During his short walk around the cab, I try to imagine what in the world all of this could be about—but I can’t come up with anything. Or maybe I’m just too scared to dare to. Either way, when Will opens my truck door and slides my hips to the edge of the seat, my thoughts are lost as he leans in and lightly kisses my mouth. “Come with me?”

I nod. “Anywhere.”

There’s a heavy silence, and in it, I lift my hand to feel his smiling mouth against my fingertips. And then he hoists me over his shoulder, again quoting impossibly cheesy lines I recognize from a few of my favorite pirate romances. All ones in which a heroine gets kidnapped by a rogue pirate. I can’t help but smile thinking of how much Brandon would scoff at this. How much my sisters would make fun of me. But Will doesn’t just support my love of historical fiction—he reenacts them.

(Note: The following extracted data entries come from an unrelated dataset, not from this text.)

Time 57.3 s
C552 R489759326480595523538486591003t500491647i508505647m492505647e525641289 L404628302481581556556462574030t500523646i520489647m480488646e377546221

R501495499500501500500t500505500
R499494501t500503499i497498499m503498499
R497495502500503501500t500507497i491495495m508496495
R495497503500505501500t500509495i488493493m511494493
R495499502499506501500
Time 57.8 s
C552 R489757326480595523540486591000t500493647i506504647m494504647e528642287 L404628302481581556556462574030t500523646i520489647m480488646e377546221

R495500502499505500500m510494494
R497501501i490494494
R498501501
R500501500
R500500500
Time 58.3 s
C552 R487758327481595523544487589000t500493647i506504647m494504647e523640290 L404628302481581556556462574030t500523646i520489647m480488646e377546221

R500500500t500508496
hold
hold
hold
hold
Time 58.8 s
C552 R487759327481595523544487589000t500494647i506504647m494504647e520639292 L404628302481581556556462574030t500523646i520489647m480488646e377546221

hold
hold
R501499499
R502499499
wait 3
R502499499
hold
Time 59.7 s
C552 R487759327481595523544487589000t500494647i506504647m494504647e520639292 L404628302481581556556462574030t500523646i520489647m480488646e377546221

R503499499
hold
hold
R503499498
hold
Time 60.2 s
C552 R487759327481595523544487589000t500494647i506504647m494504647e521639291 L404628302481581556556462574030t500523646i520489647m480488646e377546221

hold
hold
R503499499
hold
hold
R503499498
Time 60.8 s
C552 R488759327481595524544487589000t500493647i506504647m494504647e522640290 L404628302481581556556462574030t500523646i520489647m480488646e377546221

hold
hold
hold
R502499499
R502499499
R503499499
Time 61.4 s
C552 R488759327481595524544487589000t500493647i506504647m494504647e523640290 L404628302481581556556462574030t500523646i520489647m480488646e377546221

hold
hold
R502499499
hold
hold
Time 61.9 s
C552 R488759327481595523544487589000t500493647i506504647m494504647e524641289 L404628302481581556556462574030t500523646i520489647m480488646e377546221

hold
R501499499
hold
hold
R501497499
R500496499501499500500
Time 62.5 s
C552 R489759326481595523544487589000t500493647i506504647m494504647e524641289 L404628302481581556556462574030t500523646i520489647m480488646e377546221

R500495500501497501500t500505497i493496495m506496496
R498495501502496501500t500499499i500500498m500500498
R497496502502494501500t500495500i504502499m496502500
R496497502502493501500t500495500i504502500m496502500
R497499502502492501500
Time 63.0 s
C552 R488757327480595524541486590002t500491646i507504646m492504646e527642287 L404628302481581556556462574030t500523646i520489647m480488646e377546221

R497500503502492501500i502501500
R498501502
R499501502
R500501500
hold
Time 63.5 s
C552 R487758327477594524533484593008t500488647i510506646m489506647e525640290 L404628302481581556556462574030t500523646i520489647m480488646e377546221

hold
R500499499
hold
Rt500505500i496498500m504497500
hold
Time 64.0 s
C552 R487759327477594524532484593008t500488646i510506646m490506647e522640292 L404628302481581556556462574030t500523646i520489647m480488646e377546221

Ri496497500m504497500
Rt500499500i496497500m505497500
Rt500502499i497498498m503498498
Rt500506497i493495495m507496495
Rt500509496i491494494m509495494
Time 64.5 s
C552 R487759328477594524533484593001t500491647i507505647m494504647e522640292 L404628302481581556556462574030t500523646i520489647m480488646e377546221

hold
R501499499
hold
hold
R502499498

I hear his footsteps thud against wood and then a door opening and closing again. The faintest amount of warm light floods through the fabric of my blindfold. Will slides me off his shoulder to the ground and holds my waist when I sway slightly from all the blood rushing from my head. He turns me toward him and then I feel his fingers tenderly brush against my face as he lowers the blindfold.

Again, I blink the world into focus. My breath catches.

We’re in a mostly empty house—except for all the things Will has clearly added. Warm twinkle lights all around the room. Candles lit inside the empty fireplace. And the most wonderful part—all different kinds of flowers strewn across the floor. A carpet of petals. A cloud of foliage. And surrounding it all, a cushy-looking pallet in the middle of the room.